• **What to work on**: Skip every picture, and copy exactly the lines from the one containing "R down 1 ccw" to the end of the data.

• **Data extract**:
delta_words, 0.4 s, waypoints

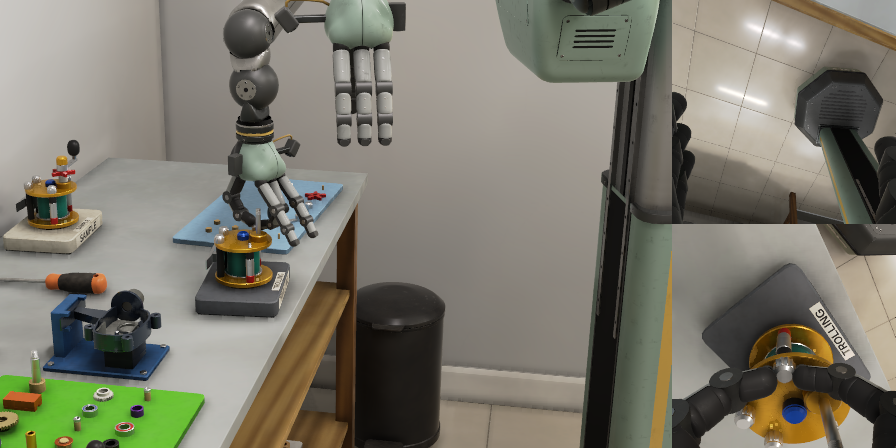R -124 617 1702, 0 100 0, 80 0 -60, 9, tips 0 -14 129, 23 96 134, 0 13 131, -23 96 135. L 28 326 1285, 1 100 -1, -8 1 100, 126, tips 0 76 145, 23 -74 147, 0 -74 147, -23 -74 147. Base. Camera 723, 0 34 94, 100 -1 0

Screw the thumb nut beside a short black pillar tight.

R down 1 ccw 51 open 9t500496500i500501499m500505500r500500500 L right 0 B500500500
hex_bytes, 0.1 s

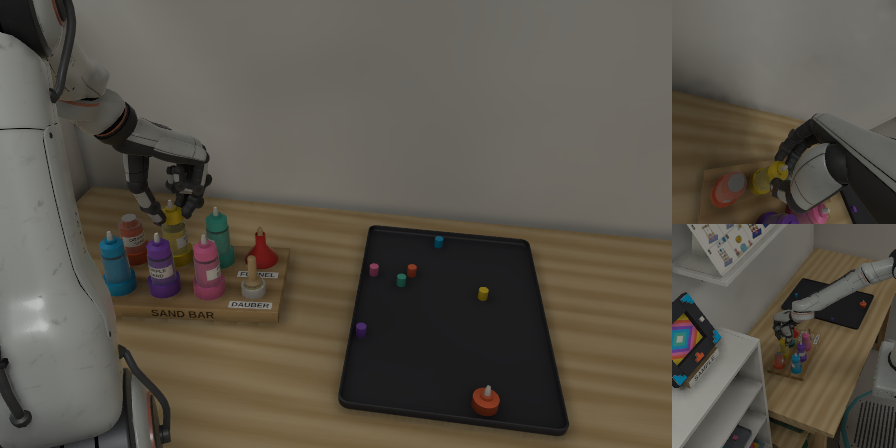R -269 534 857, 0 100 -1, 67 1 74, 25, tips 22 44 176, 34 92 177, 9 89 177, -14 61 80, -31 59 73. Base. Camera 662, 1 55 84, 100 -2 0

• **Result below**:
R down 1 ccw 51 open 9t500496500i500501499m500505500r500500500 L right 0 B500500500
hex_bytes, 0.1 s

R -269 534 857, 0 100 -1, 67 1 74, 25, tips 22 44 176, 34 92 177, 9 89 177, -14 61 80, -31 59 73. Base. Camera 662, 1 55 84, 100 -2 0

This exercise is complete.